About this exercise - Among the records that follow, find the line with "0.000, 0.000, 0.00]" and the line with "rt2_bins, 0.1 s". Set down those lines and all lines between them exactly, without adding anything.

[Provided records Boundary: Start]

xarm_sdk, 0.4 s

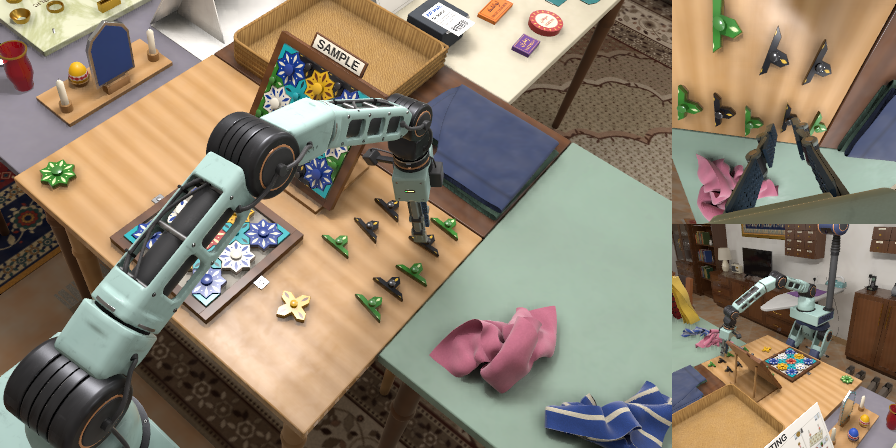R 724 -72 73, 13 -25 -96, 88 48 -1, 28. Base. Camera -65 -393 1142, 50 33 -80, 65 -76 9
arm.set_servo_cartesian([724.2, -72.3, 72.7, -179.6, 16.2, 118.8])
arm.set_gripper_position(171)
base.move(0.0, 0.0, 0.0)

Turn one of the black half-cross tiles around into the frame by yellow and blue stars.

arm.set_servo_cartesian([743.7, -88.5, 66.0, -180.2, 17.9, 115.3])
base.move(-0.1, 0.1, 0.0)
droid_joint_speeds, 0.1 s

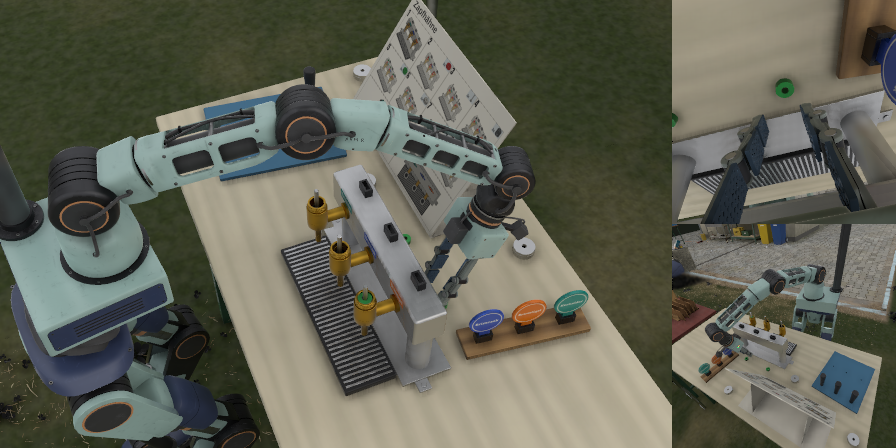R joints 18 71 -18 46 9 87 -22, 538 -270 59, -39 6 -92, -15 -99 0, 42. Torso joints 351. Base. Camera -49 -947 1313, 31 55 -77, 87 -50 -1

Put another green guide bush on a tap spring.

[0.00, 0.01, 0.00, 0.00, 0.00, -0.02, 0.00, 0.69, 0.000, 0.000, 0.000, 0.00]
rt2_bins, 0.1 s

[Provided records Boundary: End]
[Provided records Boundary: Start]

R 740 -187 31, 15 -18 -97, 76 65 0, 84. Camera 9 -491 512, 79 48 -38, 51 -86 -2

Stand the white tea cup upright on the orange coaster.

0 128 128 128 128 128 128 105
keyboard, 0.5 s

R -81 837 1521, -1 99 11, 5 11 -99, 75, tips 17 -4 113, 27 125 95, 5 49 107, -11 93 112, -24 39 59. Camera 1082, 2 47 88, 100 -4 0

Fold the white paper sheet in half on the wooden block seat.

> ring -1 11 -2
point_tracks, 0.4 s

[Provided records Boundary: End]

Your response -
[0.00, 0.01, 0.00, 0.00, 0.00, -0.02, 0.00, 0.69, 0.000, 0.000, 0.000, 0.00]
rt2_bins, 0.1 s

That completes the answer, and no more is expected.